The poet/lover still remembers having given away his heart in what he thought was fun.  He has been crying for years now.

qaid-e nafas1 meN mujh se, armaaN2 ka poochhna kya
sayyaad3 ab to jo kuchh, aaye teri Khushi meN

1.imprisonment of/for life 2.desire 3.captor, beloved

The beloved is the captor and the poet/lover a prisoner for life.  What is the use of asking him for his desire, he is willing to (cannot but) accept whatever the captor/beloved doles out.

kuuze1 meN bhar gaya hai, jaise tamaam darya
yuN us ne ban-saNwar2 kar, dekha hai aarsi3 meN

1.small cup 2.made-up, spiffed up 3.small mirror, traditionally a polished gem on the ring used as a reflecting mirror

The beloved has applied make-up and is looking at herself in a small mirror.  It is as if an ocean is concentrated in a small cup – such is her great beauty.

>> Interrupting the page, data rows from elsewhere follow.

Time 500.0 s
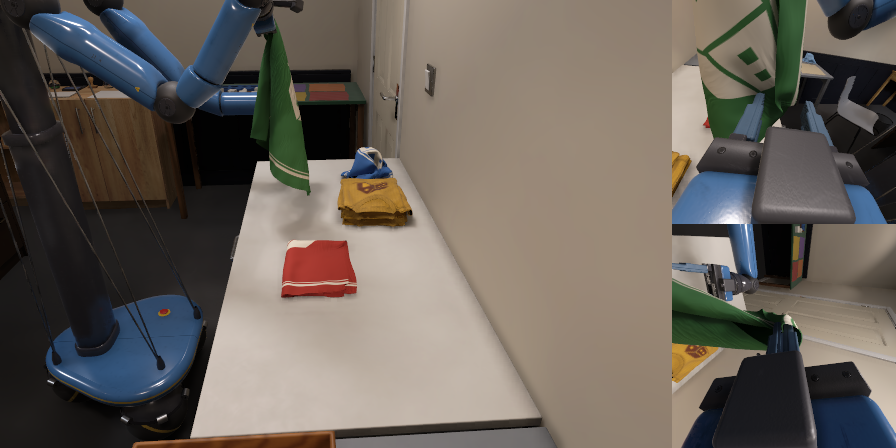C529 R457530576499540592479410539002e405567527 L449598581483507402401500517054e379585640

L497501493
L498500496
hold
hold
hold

har subah aa ke gulchiN1, gulshan ko dekhta hai
ye vaqt bhi hai naazuk2, phoolauN ki zindagi meN

1.flower picker 2.delicate, critical

Every morning the flower picker comes to inspect the garden (deciding which flowers to pick).  This is a critical time in the life of flowers.  This could either be an expression of fear and sorrow that the flower is losing its life or an expression of hope that it will get picked (if you think of the flower-picker as the beloved).

dekhi qamar kuchh afshaaN1, us mah-jabiN2 ke ruKh3 par
kitne haseen4 taare, hote haiN chaandni meN

1.glitter 2.shining brow (like the moon) 3.face 4.beautiful

The beloved has a shining brow like the moon.  Traditionally the arched shape of a half-moon is likened to the forehead/brow.  The beloved has applied glitter to her face and that is likened to the stars.  The beauty of the stars is enhanced by the beauty of the moon.  But the poet is also qamar and this is a tongue in cheek praise for the poet himself.